Pop Art, Celebrities

  • Seated Male Nude

Andy Warhol

(Pittsburgh, 1928 – New York, 1987)

Seated Male Nude, circa 1956-1957

Black ballpoint pen on paper
Bears on the back the stamps 
- The Estate of Andy Warhol 
- The Andy Warhol Foundation for the Visual Arts 
and the handwritten number VF 203.008
42.9 x 35 cm

Work from the Pre-Pop period circa 1956-1957

Provenance : 
- Andy Warhol Estate, New York
- The Andy Warhol Foundation for the Visual Arts, New York

Exhibitions :
- Andy Warhol Now, Museum Ludwig, Cologne, December 12, 2020 to June 13, 2021
- Andy Warhol, Art Gallery of Ontario (AGO), Toronto, July 17 - October 24, 2021
- Andy Warhol, Aspen Art Museum, November 23, 2021 to March 27, 2022

Literature :
- Museum Ludwig 2020, Museum Annual Program Booklet, Cologne, reproduced on p. 42 
- Andy Warhol Now by Yilmaz Dziewior and Gregor Muir, exhibition catalog for Museum Ludwig, Verlag der Buchhandlung Walther König, Cologne, 2020, described on p. 212
- referrenced in The Andy Warhol Catalogue Raisonné in preparation by The Andy Warhol Foundation for the Visual Arts  

Before becoming the major artist of Pop Art, Andy WARHOL made several series of drawings with a ballpoint pen or fountain pen that revealed his great sensitivity as a draftsman.

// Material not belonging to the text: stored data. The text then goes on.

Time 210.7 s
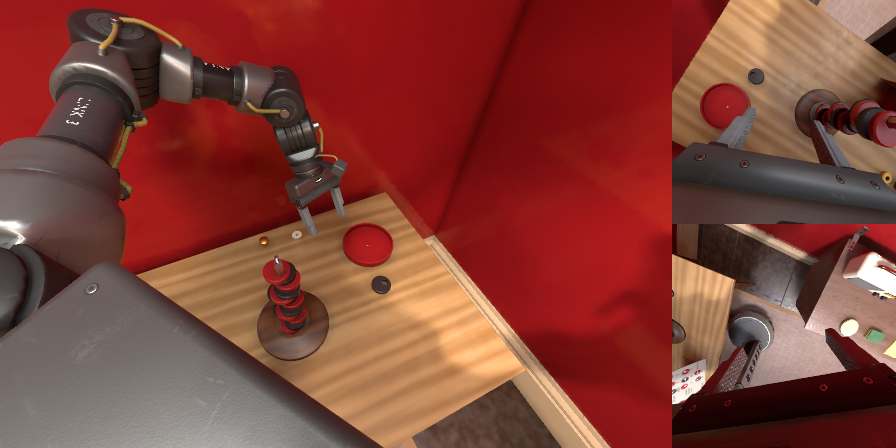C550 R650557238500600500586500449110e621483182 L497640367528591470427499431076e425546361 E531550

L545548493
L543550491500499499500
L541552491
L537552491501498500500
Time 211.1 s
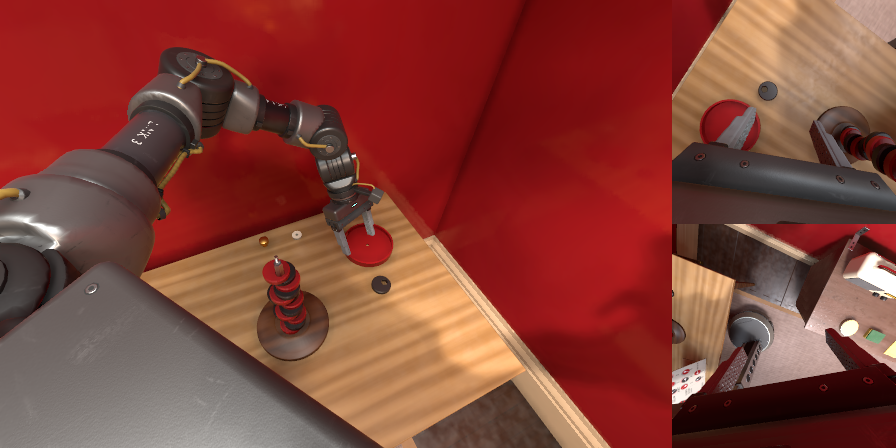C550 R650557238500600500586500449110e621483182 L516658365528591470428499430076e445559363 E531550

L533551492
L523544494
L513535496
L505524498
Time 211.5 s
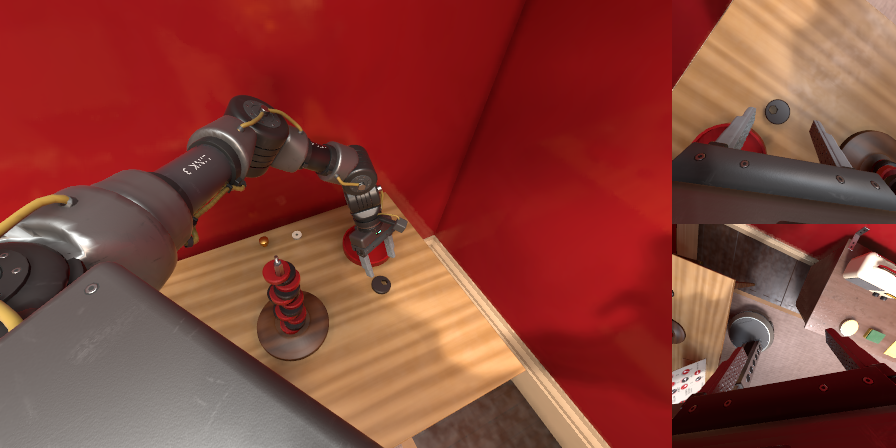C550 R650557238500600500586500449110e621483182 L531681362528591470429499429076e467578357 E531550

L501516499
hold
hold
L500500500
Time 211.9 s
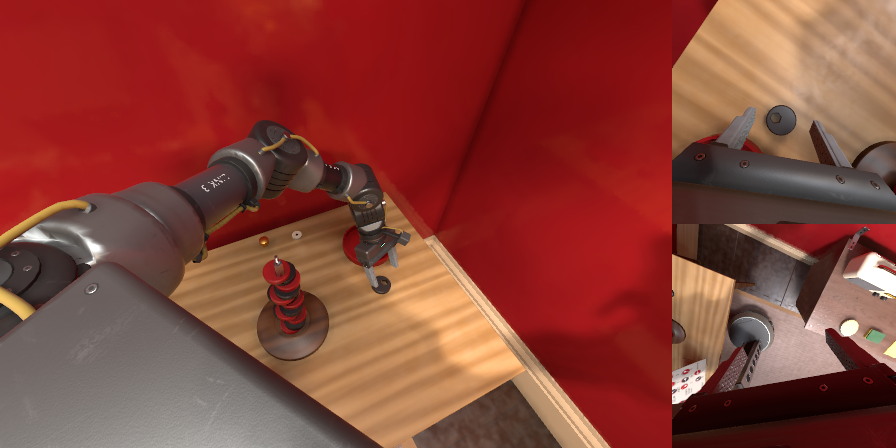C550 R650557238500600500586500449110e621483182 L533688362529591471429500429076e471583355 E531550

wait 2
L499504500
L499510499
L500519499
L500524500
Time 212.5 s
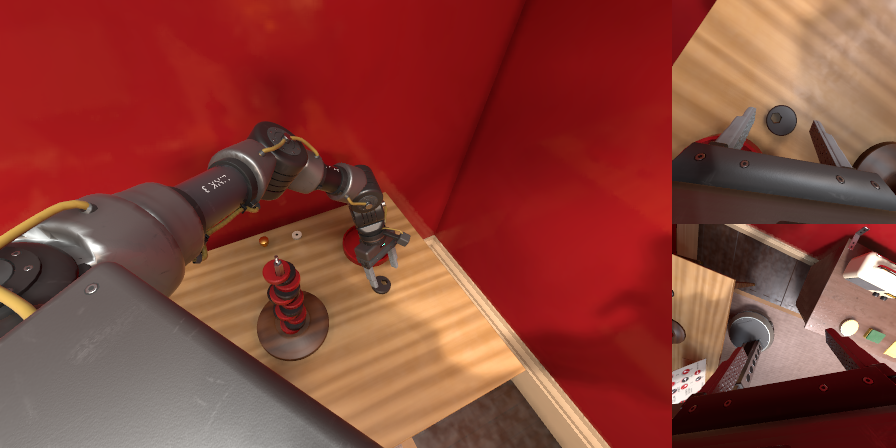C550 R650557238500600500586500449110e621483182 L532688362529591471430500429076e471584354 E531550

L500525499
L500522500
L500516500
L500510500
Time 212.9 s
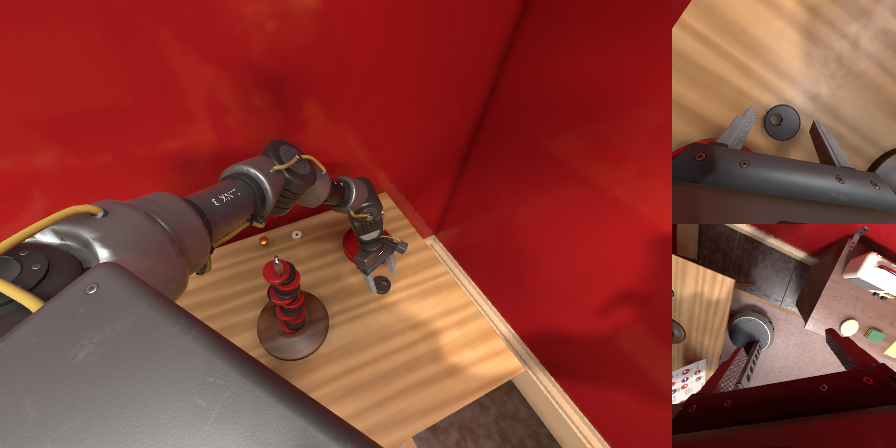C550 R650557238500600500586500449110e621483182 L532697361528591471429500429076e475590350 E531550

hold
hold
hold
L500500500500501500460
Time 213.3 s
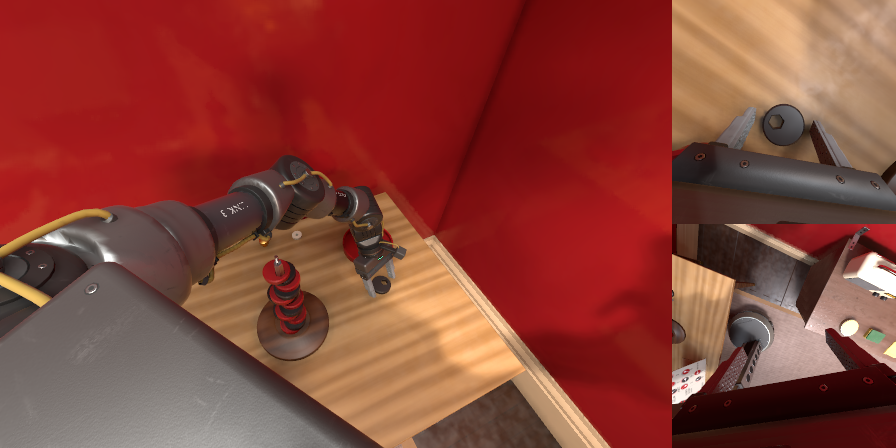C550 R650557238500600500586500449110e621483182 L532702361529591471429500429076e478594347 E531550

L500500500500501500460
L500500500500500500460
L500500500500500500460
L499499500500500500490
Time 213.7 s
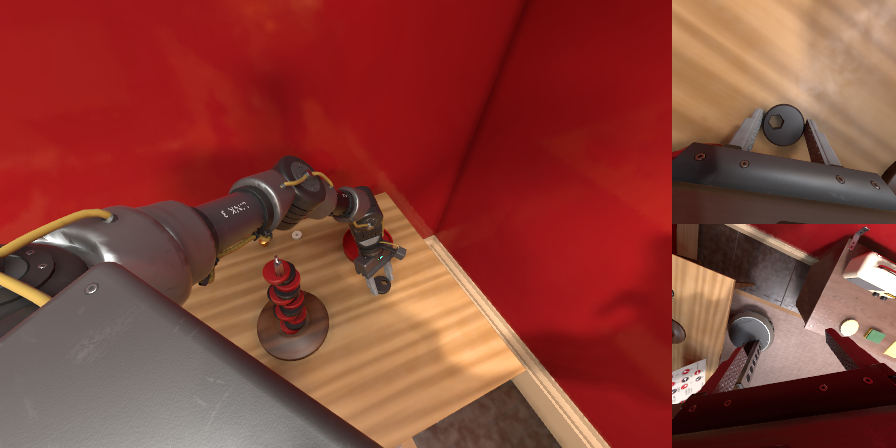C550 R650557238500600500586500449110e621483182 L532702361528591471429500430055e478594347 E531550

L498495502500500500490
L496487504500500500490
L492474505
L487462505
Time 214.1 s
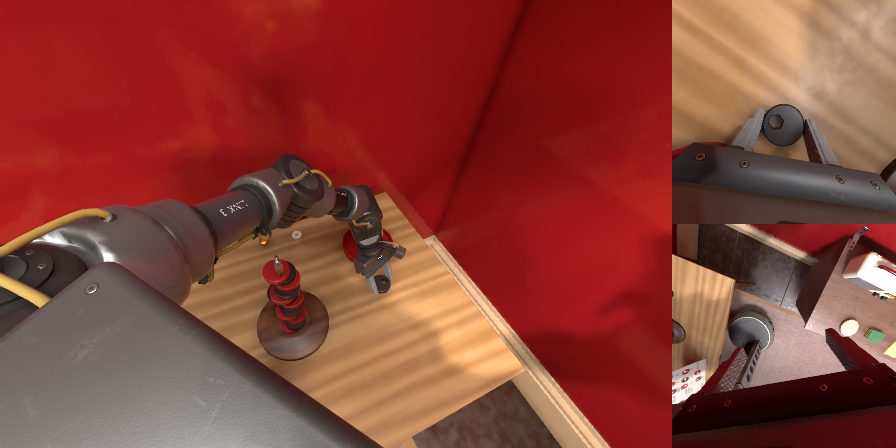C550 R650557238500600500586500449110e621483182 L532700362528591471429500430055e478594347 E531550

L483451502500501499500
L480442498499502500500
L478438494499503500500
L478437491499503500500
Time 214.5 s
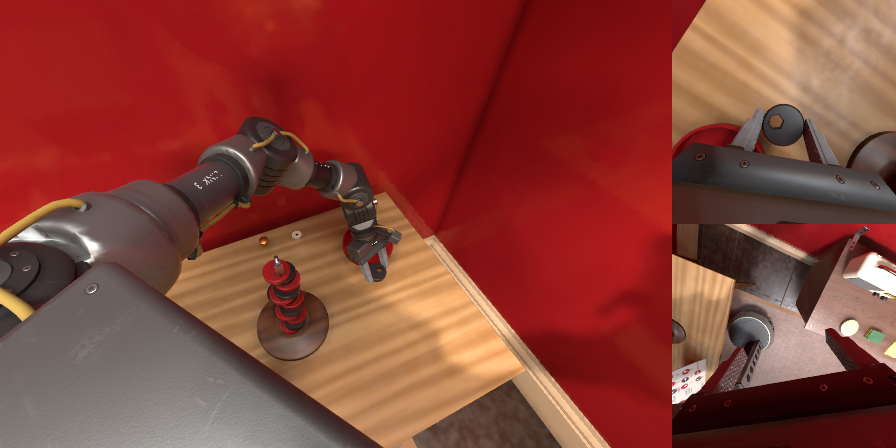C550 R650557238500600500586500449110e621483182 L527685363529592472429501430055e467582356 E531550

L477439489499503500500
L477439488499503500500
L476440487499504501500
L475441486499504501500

In the mid-fifties, WARHOL's style was already very assertive and was characterized by pure line and by the synthesis of the subject reduced to the essential. The details are eliminated, the line is clear and unrepentant. In these linear drawings, WARHOL was inspired by both the technique and style of Matisse and Cocteau whom he admired.   
Throughout his life, WARHOL was fascinated by the male body in his drawings, silkscreens, acrylics, Polaroids and most of his film work. This attraction is particularly evident in his linear drawings of the mid-fifties, which have as subjects young men from his entourage or anatomies of the male body.

In 1956, WARHOL held one of his first solo exhibitions of drawings in New York at the Bodley Gallery, which he entitled Drawings for a Boy Book. The drawings from this period have a delicacy and tenderness that is unique in the artist's work and are among his most personal and sensual.